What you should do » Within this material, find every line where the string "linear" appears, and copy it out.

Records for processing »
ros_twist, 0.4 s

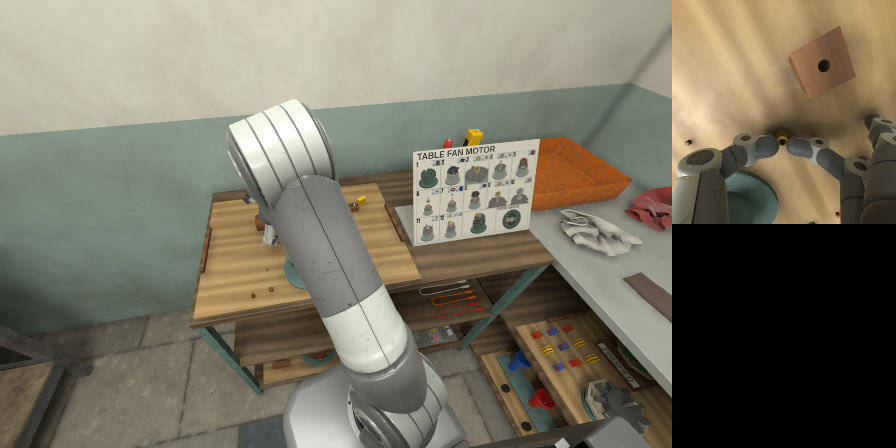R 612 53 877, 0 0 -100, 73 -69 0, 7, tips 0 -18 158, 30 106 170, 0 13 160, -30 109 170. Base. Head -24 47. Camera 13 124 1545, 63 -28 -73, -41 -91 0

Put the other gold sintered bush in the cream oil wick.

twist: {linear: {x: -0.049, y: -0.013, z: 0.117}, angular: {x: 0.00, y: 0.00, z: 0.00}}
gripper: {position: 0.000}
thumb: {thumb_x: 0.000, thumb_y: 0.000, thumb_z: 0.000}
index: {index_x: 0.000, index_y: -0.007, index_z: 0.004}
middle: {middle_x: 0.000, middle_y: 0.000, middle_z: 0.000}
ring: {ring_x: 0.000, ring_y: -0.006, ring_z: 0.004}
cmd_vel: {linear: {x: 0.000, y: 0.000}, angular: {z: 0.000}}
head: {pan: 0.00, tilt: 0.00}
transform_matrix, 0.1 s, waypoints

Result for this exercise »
twist: {linear: {x: -0.049, y: -0.013, z: 0.117}, angular: {x: 0.00, y: 0.00, z: 0.00}}
cmd_vel: {linear: {x: 0.000, y: 0.000}, angular: {z: 0.000}}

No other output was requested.